Thanks for your feedback @arodionov

This behaviour is by design. We shouldn’t allow the restarted member to join back the cluster automatically

My current CP use case is only for CP FencedLock. Therefore, the persistence feature does not bring any value.
I wrote the code to auto-promote to CP, however, it's not trivial and IMHO should be a Hazelcast feature. (see #24904)

because the cluster thinks that the old member is still present in a cluster, but temporarily became unavailable.

Above is incorrect, because nodes that shut down normally do not re-join the CP cluster upon restart either.
In fact, when, in a 3-node CP cluster, one shuts down, I can see there are only 2 nodes present in the logs.
When the 3rd restarts, it will not rejoin by default.

We have such an option - after 4 hours if the missed member is not joined back to the cluster, it will be auto-removed

There is an issue with this. See the description (#24897 (comment)) - bullet point 2

Yes, we have a task in our backlog, to align k8s pods auto-restart and scaling up/down with CP members removal and promotion

Can you link to the issue and / or PR so I can test it out?

The main critical issue is still (see description, bullet point 1) that cluster becomes unusable and needs to be restarted if CP goes down to one member (reproducer tests in #24903)

arodionov · 2023-06-27T17:57:02Z

In fact, when, in a 3-node CP cluster, one shuts down, I can see there are only 2 nodes present in the logs.

Yes, only in the case of a so-called graceful shutdown the CP member will be automatically removed from the CP subsystem, and in logs, there should be 2 CP members:

CP Group Members {groupId: default(6894), size:2, term:1, logIndex:4} [
	CPMember{uuid=791e078d-ef0e-4f56-9139-e03f607c9e4f, address=[192.168.1.13]:5703} - LEADER
	CPMember{uuid=da402e4e-a353-47a7-934c-0189c735f35c, address=[192.168.1.13]:5701} - FOLLOWER this
]

But if a CP member has been terminated or stopped responding, we can't distinguish if it's temporarily unavailable (due to network problems) or if it has crashed. In that case, in logs, there will be the only information about cluster status, but the CP subsystem will consider that this CP member is temporarily unavailable:

Members {size:2, ver:4} [
	Member [192.168.1.13]:5701 - da402e4e-a353-47a7-934c-0189c735f35c this
	Member [192.168.1.13]:5703 - 791e078d-ef0e-4f56-9139-e03f607c9e4f
]

Therefore, the persistence feature does not bring any value.

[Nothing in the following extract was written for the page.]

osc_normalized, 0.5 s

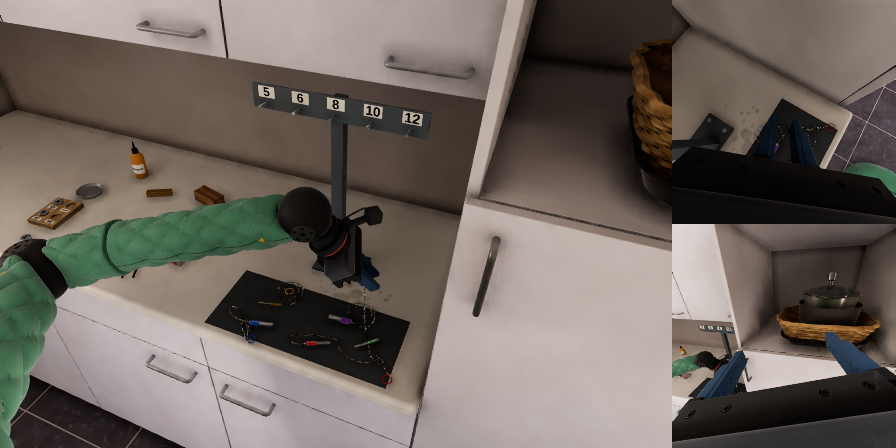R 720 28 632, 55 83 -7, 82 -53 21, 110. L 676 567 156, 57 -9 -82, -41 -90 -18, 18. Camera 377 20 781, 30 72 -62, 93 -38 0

Yes, it will. The CP Persistence only persists the CP member's state in the form of a Raft log (there will be Meta-information about CP members, FencedLock owner, Raft sessions, etc)

arodionov · 2023-06-27T18:06:51Z

The main critical issue is still (see description, bullet point 1) that cluster becomes unusable and needs to be restarted if CP goes down to one member (reproducer tests in #24903)

This is also by design - if a cluster lost the majority of its members it will be blocked and should be recovered manually https://docs.hazelcast.com/hazelcast/5.3/cp-subsystem/management#handling-a-lost-majority

lprimak · 2023-06-27T18:20:26Z

This is also by design - if a cluster lost the majority of its members it will be blocked and should be recovered manually

Just tested this scenario, and there is no "majority lost" or "availability decreased" events delivered in case of normal shutdown of two other members, just "member removed" message. I think you are referring to scenario if two other members "crash" The scenario I am talking about is normal shutdown of members, not crashes. This should not be any different from "initial state" of CP and should be able to accept new members.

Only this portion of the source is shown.